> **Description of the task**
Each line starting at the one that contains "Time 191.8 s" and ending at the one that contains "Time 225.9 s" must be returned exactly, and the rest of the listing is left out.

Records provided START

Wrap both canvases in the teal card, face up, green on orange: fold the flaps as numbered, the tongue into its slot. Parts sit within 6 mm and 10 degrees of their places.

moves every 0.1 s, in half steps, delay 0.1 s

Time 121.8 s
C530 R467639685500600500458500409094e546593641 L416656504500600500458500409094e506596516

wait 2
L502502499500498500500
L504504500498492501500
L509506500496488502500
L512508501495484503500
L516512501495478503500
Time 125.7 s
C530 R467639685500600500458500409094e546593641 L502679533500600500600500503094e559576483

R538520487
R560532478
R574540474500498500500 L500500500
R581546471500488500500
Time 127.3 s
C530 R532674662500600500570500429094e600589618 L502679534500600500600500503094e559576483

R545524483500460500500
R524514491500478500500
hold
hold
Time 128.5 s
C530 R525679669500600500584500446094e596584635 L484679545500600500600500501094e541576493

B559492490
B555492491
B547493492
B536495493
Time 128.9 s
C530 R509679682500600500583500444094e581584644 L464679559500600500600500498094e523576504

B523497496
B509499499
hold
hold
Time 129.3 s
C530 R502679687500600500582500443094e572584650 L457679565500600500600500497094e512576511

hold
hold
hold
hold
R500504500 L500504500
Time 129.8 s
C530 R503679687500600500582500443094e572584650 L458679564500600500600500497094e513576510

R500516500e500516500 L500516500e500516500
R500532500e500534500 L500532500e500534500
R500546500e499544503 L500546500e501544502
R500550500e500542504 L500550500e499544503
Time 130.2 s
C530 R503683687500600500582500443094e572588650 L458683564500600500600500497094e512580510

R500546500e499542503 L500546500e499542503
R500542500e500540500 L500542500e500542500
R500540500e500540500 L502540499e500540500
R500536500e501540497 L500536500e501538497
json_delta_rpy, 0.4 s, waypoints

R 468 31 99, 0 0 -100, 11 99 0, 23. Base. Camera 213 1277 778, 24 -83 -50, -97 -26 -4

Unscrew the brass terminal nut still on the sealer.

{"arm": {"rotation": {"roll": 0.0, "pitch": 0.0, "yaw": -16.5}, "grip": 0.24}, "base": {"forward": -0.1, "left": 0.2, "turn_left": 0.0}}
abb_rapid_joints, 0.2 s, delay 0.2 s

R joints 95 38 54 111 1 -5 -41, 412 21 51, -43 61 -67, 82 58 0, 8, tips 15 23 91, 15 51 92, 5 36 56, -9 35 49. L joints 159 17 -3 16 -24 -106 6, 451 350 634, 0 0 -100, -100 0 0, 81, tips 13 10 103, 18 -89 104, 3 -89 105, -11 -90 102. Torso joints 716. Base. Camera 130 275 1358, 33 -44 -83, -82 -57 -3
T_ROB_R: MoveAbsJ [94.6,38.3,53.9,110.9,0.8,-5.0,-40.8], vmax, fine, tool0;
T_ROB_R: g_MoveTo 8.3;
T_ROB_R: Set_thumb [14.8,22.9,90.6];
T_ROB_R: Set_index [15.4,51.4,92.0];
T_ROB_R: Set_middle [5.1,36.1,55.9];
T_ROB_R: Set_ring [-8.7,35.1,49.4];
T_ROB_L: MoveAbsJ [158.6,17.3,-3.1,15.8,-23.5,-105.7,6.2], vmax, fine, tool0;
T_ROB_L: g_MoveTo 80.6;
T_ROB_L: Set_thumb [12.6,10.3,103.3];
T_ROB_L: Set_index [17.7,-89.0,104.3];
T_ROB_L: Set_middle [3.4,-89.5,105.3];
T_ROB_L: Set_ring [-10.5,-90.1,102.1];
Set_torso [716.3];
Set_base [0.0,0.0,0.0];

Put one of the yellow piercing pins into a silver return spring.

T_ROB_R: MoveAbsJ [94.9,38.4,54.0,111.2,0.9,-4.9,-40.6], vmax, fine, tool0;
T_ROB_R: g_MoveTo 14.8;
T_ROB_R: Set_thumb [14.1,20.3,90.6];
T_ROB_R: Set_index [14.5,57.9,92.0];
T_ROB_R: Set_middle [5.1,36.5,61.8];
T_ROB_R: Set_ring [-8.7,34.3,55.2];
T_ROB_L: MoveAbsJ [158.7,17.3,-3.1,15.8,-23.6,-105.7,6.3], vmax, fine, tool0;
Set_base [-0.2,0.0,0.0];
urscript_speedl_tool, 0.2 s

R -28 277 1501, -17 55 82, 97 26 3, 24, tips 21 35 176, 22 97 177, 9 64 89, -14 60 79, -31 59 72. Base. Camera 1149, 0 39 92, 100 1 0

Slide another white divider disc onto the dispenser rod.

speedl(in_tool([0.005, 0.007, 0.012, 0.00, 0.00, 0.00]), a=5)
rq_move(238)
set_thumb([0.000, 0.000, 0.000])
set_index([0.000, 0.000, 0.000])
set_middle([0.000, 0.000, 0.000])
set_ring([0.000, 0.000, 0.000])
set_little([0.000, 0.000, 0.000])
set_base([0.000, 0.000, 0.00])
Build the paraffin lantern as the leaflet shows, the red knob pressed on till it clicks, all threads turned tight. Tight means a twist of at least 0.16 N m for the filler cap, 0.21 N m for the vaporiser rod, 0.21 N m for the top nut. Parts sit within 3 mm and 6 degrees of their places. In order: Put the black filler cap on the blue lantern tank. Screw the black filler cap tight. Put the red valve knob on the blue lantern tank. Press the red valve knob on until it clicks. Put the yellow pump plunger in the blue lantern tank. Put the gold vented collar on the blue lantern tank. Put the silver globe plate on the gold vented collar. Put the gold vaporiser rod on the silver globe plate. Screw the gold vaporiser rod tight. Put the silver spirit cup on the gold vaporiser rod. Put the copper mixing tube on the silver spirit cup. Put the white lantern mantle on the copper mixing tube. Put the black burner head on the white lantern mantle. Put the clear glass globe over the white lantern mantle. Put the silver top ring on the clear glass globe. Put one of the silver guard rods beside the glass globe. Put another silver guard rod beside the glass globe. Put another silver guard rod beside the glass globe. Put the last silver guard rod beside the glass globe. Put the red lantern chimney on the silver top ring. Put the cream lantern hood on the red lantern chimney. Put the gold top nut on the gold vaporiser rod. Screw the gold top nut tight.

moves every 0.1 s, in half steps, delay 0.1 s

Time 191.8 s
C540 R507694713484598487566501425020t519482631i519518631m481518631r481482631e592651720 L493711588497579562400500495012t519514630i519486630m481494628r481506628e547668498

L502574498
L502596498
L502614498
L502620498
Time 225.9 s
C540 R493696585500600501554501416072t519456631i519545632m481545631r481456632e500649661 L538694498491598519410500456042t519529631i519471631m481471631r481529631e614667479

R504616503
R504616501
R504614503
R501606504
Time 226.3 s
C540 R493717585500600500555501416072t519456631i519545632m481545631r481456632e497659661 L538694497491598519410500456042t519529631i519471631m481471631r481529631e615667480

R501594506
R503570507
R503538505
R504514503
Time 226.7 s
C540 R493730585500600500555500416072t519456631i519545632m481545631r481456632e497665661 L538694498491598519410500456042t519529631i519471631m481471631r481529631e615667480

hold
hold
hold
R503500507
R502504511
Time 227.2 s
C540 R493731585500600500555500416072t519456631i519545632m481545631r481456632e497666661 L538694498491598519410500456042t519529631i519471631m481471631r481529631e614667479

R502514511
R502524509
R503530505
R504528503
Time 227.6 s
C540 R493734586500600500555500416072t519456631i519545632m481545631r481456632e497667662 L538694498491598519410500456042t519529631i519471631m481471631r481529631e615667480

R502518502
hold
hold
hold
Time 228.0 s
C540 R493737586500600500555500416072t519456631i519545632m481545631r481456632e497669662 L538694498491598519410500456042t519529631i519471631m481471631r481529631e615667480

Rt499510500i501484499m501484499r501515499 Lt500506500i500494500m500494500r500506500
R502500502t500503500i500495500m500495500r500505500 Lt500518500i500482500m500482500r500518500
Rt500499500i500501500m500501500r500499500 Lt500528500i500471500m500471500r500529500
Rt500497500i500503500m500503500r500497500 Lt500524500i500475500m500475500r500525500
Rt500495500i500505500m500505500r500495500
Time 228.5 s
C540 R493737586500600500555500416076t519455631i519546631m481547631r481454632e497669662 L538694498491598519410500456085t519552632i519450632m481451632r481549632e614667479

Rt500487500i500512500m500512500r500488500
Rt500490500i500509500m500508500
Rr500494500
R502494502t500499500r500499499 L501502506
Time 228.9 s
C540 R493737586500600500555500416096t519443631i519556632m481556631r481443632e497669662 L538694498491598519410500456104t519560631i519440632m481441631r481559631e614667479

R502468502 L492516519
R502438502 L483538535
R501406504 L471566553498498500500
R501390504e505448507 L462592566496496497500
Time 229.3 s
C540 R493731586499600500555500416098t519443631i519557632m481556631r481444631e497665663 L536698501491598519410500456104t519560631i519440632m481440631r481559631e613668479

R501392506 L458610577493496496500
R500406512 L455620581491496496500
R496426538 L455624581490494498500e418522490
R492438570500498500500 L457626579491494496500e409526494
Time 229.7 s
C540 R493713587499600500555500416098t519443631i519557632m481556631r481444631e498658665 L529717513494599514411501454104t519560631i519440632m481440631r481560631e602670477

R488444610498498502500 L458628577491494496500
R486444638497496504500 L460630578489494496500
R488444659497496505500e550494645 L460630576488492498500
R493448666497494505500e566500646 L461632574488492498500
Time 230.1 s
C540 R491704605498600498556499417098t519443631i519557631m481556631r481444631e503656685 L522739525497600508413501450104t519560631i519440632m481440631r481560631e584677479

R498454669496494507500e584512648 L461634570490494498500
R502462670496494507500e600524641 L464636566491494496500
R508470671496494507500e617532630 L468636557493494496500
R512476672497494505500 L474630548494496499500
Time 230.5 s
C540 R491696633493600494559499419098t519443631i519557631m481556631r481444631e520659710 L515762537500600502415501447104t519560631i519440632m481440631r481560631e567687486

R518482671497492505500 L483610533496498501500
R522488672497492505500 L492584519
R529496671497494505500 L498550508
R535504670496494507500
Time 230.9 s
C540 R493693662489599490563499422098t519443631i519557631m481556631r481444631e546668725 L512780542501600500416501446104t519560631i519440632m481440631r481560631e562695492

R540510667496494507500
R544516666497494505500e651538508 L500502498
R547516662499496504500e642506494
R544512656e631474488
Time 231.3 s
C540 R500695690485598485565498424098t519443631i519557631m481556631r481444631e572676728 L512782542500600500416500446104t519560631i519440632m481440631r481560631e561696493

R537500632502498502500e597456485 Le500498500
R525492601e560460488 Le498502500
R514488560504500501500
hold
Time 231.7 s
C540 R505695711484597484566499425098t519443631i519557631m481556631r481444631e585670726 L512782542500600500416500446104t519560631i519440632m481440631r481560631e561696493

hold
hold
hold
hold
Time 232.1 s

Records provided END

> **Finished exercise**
Time 191.8 s
C540 R507694713484598487566501425020t519482631i519518631m481518631r481482631e592651720 L493711588497579562400500495012t519514630i519486630m481494628r481506628e547668498

L502574498
L502596498
L502614498
L502620498
Time 225.9 s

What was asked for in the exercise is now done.